XXIX

51.9K 5.6K 134
                                    

Happy Reading All!!

🦖

Yang namanya masalah, mau di hindari bagaimanapun, ujung-ujungnya memang harus di hadapi. Seperti sebuah keharusan, entah itu dalam kelapangan hati atau keterpaksaan.

Syila pasrah, ia tak bisa kemana-mana lagi begitu pulang sudah di sambut oleh Mamanya. Mereka berakhir duduk di meja ruang tamu dengan jarak yang begitu membentang. Baik dari posisi duduk, ataupun hubungan mereka.

"Mama minta maaf, Syila." Rindu tertunduk, tangannya bertaut di pangkuannya dengan resah.

Syila hanya diam, ia menatap kosong pada vas bunga di atas meja. Syila bingung, ia tak tahu harus bersikap seperti apa. Ia harus marah pada siapa? Ia harus kecewa pada siapa? Ia harus percaya pada siapa? Atau ia harus berada di pihak siapa?

"Mama tau Mama salah, Mama nggak seharusnya nyembunyiin ini semua dari kamu, Mama nggak seharusnya menempatkan kamu di posisi punya Mama dan Papa tapi kehadiran kami malah nggak ada. Mama salah Nak, Mama minta maaf." Rindu mengusap air matanya yang jatuh dengan punggung tangannya, tatapannya makin sendu, makin luka hatinya saat melihat sang anak sibuk menyembunyikan tangis.

Syila menunduk lama, tangannya sibuk mengusap bagian mata dan pipinya dengan gerakan kasar. Tak lama kemudian, Syila berdiri, ia berlari menuju Mamanya dan menjatuhkan diri dalam pelukan wanita yang sudah melahirkannya.

"Mama..." Syila menangis, menyembunyikan wajah di bahu sang Mama yang juga ikut menangis dengan tangan mendekap erat Syila.

Mau seperti apapun ia menahan, pertahanannya tetap runtuh. Syila sadar, saat kata maaf terucap dari sang Mama, mereka nyatanya sama terluka.

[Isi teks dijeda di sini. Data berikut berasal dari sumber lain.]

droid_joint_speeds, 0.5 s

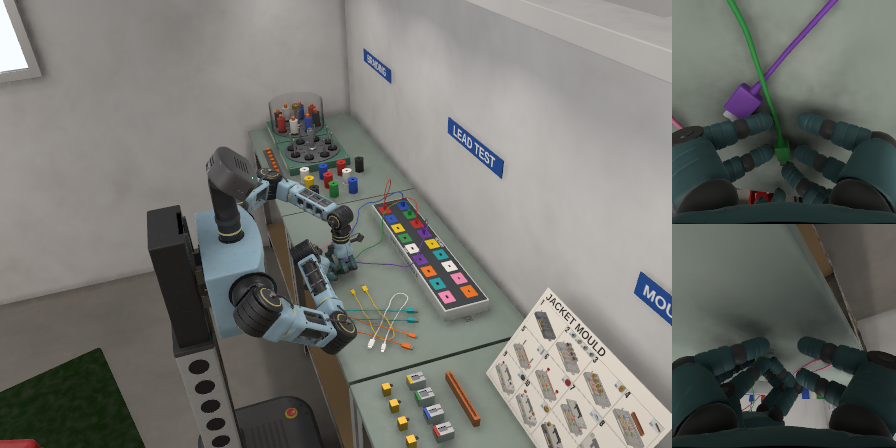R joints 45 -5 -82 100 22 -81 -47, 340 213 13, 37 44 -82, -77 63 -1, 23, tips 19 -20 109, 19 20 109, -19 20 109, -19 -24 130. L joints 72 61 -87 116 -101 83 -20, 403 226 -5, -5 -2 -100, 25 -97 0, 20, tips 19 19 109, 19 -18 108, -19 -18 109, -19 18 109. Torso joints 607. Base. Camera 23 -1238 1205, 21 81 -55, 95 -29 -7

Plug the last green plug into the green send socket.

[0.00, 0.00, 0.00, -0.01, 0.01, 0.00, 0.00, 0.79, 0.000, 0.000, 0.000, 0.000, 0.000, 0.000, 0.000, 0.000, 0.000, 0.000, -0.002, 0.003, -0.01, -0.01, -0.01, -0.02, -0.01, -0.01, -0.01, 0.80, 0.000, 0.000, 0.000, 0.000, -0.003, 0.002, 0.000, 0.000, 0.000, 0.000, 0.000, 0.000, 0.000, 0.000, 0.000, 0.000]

Bahkan lukanya tak sebanding dengan sang Mama yang sudah memendam begitu lama.

"Semuanya, semuanya bener, Ma?" Dengan terbata, Syila bertanya. Sedari kemarin, ia terus mencoba menyangkal meskipun semuanya benar-benar terlihat jelas.

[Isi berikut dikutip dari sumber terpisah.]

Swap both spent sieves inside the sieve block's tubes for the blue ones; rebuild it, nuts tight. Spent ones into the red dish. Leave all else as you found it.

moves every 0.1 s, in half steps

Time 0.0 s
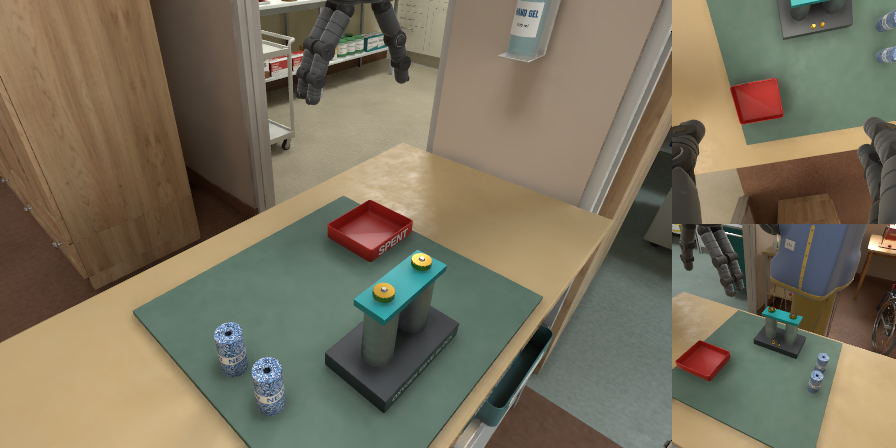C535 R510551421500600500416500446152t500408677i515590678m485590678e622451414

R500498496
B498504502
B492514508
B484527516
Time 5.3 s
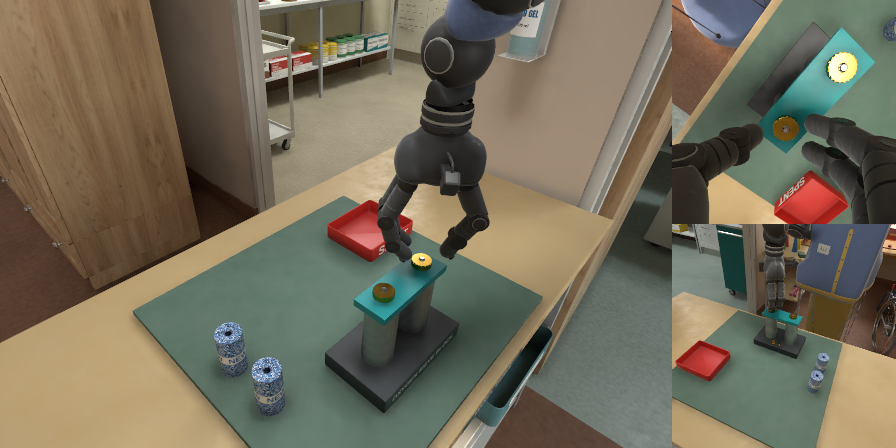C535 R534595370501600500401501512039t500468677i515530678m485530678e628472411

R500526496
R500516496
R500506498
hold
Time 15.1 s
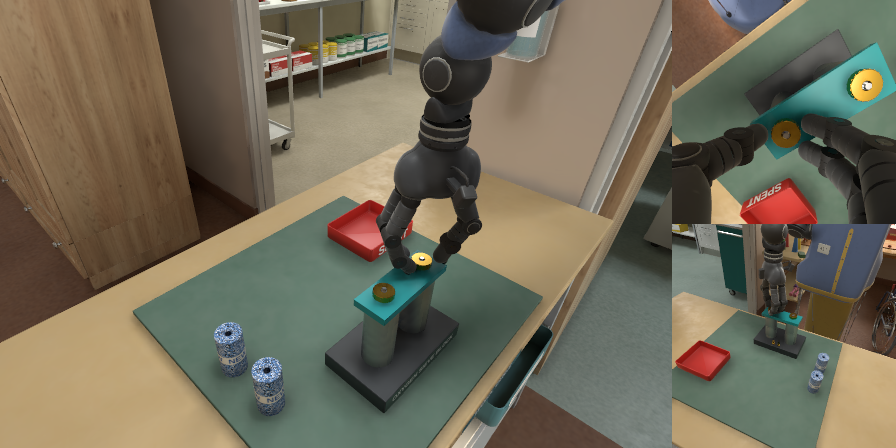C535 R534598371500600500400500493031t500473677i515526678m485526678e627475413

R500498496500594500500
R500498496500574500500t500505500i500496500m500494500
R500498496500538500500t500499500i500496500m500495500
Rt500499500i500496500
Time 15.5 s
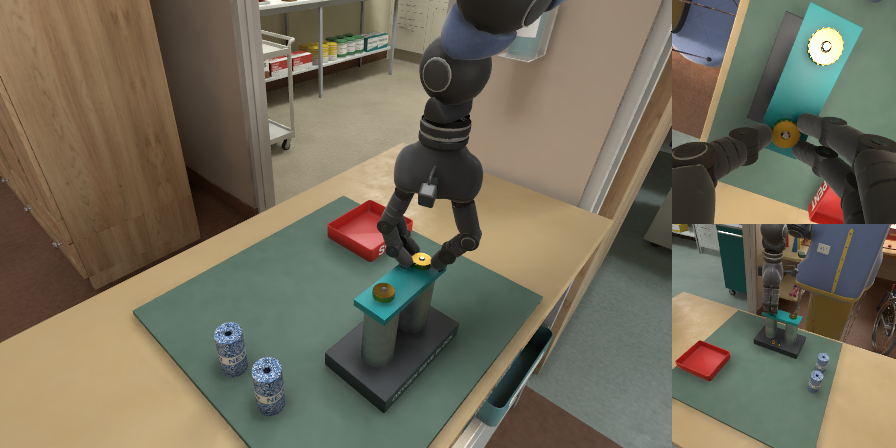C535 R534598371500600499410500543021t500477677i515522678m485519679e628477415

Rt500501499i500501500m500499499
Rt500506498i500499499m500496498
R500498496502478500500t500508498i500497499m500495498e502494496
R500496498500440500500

Rindu mengangguk, ia makin mempererat dekapannya pada sang putri, "i-iya sayang, semuanya benar, Mama gagal dalam rumah tangga Mama."

Makin pecahlah tangis keduanya saat itu juga, setitik harapan yang masih Syila pertahankan, akhirnya benar-benar sirna menyisakan ruang kosong yang benar-benar di isi kegelapan.

Lama mereka dalam posisi seperti itu, bagai kata yang tak terucap, semua emosi mereka luapkan lewat tangis yang diam-diam di saksikan oleh Oma dan juga Kenzo.

Menguraikan pelukan mereka, Rindu dengan lembut menghapus sisa-sisa air mata di wajah Syila.

"Sekarang tinggal kita berdua, Syila nggak papa, 'kan nak?" Rindu bertanya dengan sendu, setitik air matanya jatuh saat menatap pancaran mata sang putri yang benar-benar redup.

Menggenggam erat tangan Mamanya, Syila berusaha sebaik mungkin menarik nafasnya yang terasa berat.

"Kenapa Mama nggak lakuin ini sejak awal? Kenapa Mama harus nyembunyiin semuanya dan sakit sendirian?" Suara Syila hampir hilang, hanya untuk mengatakannya saja Syila sakit rasanya.

"Gimana mungkin Mama bisa bawa kamu ke rasa sakit yang Mama sendiri nggak bisa tanganin? Mama lari Nak, Mama lari dari semua rasa sakit itu bahkan sampai lupa untuk berhenti dan liat keadaan anak Mama." Rindu membelai wajah putrinya.

Syila menahan tangisnya, "Ma..." Syila bergerak pelan, kembali memluk Mamanya dengan erat untuk kembali saling menguatkan.

Sementara itu, di balik dinding, Kenzo sibuk menenangkan Mamanya yang juga ikut terluka sama sepertinya. Bagaimana bisa ia selengah ini membiarkan ketiga wanita yang ia cintai tersakiti. Kenzo benar-benar merasa gagal menjadi satu-satunya laki-laki yang harus melindungi orang-orang tersayangnya.